Overseas Real Estate
Millions of Dollars Could Be Generated by Selling Unneeded Real Estate Gao ID: NSIAD-96-36 April 23, 1996The State Departments owns more than $10 billion in real estate at 200 locations overseas. GAO reviewed State's efforts to identify and sell excess or underused real estate and to use the proceeds for other high-priority real property needs. GAO reported in 1995 (GAO/NSIAD-95-73) on the potential budget savings from selling expensive property in Tokyo and on the problems in State's management of properties abroad. This report (1) identifies real estate at other locations that could possibly be sold to provide money to meet other real estate needs, (2) describes problems that State has had in deciding which properties to dispose of, and (3) explains how State uses the proceeds from the properties it does sell.

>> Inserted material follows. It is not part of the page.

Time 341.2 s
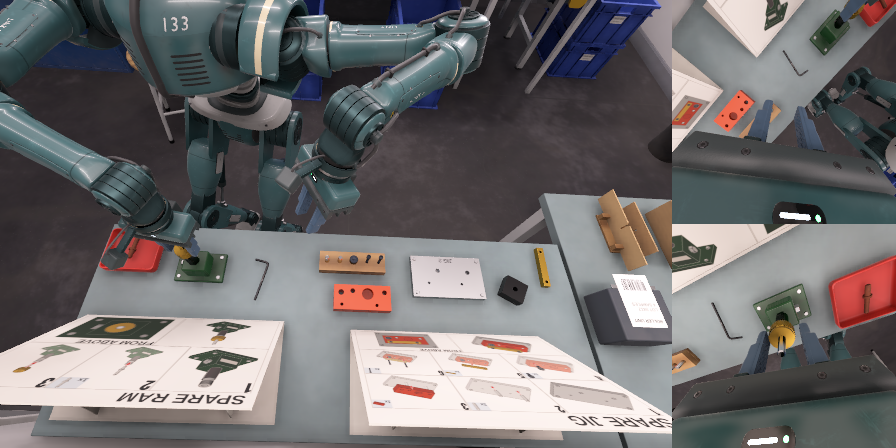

GAO found that: (1) from 1990 to 1995, State sold $133 million in real estate, which was a small part of its total excess or underused property; (2) State does not have a standard process for identifying and selling excess or underused real estate; (3) in practice, excess or underused property is not identified or sold without the assistance of an embassy; (4) the use of the funds from property sales is the only incentive that the embassies have to identify and sell excess or underused real estate; (5) State does not ensure that the profits from the sale of property go to its most urgent real estate needs worldwide; and (6) the proceeds from the sale of property are generally allowed to be used by the corresponding embassy.